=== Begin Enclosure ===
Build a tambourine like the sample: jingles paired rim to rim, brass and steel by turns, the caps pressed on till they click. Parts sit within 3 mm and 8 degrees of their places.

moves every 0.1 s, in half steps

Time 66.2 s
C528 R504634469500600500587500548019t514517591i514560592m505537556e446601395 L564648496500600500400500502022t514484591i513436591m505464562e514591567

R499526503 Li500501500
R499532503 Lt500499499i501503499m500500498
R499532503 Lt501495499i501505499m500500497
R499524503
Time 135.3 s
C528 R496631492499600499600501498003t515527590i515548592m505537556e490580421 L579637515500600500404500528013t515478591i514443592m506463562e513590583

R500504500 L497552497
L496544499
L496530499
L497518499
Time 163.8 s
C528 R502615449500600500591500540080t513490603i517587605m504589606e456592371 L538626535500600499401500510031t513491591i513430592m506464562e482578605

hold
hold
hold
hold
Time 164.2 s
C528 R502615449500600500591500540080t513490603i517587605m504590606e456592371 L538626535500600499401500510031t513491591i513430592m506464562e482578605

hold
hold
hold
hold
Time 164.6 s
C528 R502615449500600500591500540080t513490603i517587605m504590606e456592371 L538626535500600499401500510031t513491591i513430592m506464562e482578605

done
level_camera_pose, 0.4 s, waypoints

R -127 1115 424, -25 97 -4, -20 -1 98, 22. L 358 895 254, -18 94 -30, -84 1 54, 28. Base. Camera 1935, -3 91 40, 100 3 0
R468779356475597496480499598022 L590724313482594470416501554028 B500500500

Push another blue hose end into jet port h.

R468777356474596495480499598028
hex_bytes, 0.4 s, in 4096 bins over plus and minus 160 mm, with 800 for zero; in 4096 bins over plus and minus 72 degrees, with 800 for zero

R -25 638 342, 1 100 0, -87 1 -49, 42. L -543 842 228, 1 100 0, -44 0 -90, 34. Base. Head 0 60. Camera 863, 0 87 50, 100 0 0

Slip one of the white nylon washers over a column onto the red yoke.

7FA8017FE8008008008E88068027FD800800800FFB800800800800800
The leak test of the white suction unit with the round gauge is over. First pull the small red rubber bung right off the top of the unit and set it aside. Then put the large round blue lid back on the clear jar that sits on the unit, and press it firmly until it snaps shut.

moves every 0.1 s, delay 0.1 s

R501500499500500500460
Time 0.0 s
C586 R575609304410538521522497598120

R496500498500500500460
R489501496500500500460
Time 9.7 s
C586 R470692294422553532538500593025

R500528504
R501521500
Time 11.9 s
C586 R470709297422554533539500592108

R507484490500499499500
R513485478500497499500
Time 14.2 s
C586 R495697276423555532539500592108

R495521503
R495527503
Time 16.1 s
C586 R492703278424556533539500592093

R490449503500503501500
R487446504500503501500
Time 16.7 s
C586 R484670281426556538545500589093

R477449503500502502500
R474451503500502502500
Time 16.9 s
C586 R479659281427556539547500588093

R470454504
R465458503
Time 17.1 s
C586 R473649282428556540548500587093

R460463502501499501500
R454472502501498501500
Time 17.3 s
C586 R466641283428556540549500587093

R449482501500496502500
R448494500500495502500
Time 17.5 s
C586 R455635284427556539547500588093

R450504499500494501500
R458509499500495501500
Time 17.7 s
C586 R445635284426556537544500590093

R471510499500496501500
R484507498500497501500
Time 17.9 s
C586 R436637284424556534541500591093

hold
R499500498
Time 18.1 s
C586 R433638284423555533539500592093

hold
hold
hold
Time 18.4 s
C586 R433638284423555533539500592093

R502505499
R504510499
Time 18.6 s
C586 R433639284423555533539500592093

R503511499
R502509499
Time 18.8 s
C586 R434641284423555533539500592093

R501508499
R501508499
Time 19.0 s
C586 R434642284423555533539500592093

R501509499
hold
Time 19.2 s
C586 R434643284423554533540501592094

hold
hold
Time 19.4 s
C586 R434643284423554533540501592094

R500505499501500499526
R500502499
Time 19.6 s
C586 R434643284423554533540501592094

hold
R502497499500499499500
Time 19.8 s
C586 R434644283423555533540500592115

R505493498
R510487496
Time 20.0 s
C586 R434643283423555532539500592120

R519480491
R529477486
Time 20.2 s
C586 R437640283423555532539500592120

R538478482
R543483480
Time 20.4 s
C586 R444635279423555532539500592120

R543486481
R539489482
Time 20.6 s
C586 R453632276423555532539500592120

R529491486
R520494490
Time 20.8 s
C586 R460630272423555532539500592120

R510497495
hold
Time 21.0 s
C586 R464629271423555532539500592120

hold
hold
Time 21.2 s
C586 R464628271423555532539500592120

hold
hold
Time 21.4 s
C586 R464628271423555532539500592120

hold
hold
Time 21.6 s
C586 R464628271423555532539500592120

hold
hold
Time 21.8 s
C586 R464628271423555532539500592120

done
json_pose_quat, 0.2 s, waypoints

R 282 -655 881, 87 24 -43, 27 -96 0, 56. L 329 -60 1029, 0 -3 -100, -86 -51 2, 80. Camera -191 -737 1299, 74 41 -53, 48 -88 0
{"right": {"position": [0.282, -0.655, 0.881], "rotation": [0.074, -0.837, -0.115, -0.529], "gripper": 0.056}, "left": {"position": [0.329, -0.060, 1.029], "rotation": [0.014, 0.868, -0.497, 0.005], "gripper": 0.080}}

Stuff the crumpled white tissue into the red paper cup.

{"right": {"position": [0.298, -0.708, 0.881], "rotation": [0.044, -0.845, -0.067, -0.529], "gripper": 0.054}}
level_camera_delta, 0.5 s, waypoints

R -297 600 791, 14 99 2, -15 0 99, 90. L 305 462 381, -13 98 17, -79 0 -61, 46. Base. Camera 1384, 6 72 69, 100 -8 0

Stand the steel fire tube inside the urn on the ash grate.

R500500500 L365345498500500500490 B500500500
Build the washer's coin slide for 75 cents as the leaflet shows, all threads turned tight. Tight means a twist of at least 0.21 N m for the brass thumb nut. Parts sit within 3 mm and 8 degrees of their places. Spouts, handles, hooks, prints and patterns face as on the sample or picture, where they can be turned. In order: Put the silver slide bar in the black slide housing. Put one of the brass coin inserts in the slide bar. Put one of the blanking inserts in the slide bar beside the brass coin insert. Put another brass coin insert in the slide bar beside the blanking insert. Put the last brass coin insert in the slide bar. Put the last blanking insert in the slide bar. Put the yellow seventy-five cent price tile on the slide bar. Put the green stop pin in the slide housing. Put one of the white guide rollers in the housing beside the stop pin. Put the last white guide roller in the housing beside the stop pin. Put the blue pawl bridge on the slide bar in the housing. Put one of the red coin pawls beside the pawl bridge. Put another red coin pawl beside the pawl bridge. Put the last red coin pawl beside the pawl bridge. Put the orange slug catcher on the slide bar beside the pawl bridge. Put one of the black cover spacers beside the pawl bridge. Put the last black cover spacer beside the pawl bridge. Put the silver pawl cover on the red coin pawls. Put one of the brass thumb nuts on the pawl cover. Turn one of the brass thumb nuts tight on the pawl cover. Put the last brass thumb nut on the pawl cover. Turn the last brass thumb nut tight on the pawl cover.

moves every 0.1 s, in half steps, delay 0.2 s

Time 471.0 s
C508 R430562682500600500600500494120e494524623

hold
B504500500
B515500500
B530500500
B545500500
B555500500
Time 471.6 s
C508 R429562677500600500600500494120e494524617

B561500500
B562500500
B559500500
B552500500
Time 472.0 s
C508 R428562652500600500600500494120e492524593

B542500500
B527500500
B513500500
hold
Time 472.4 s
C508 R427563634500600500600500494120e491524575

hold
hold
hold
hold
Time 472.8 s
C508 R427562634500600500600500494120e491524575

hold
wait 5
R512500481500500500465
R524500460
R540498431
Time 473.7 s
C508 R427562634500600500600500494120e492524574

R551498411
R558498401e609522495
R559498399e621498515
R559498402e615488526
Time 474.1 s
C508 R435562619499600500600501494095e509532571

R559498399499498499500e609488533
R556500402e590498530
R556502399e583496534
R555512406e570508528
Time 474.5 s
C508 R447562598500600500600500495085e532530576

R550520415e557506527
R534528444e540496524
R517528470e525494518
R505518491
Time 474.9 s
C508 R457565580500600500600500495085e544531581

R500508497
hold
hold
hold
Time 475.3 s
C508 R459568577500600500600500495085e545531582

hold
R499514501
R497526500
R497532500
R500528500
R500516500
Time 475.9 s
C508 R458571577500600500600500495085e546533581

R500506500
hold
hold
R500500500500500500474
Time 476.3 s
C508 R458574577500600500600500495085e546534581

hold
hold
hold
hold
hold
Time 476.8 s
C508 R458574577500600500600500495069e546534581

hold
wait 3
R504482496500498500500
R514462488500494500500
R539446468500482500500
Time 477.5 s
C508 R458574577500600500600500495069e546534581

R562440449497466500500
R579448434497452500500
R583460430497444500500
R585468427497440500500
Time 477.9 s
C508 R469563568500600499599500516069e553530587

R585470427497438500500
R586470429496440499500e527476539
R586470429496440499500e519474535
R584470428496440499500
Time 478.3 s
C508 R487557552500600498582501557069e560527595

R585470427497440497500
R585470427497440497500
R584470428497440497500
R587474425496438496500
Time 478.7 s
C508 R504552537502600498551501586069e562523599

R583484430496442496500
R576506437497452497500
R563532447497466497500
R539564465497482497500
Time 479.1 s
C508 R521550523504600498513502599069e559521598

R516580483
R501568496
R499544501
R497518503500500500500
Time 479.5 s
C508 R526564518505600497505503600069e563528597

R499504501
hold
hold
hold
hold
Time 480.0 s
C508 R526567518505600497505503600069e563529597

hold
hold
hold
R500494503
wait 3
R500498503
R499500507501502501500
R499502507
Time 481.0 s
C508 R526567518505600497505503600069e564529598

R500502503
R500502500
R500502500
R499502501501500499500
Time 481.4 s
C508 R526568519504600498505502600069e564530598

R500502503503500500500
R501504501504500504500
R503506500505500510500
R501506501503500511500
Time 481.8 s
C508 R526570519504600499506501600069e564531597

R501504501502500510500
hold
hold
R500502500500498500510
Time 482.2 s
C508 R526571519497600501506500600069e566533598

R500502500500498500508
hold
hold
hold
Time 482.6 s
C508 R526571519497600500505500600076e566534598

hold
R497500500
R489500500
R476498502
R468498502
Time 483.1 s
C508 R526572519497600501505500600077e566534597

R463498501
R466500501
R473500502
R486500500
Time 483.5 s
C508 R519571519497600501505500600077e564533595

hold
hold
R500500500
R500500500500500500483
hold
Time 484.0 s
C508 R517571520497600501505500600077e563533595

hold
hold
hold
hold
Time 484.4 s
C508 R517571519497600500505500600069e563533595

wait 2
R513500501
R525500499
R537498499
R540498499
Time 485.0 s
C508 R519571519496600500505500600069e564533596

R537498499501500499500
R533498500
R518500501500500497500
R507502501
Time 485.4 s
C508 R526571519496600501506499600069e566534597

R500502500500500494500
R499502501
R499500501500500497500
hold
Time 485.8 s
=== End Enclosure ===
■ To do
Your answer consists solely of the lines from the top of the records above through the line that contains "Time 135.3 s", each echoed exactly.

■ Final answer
Build a tambourine like the sample: jingles paired rim to rim, brass and steel by turns, the caps pressed on till they click. Parts sit within 3 mm and 8 degrees of their places.

moves every 0.1 s, in half steps

Time 66.2 s
C528 R504634469500600500587500548019t514517591i514560592m505537556e446601395 L564648496500600500400500502022t514484591i513436591m505464562e514591567

R499526503 Li500501500
R499532503 Lt500499499i501503499m500500498
R499532503 Lt501495499i501505499m500500497
R499524503
Time 135.3 s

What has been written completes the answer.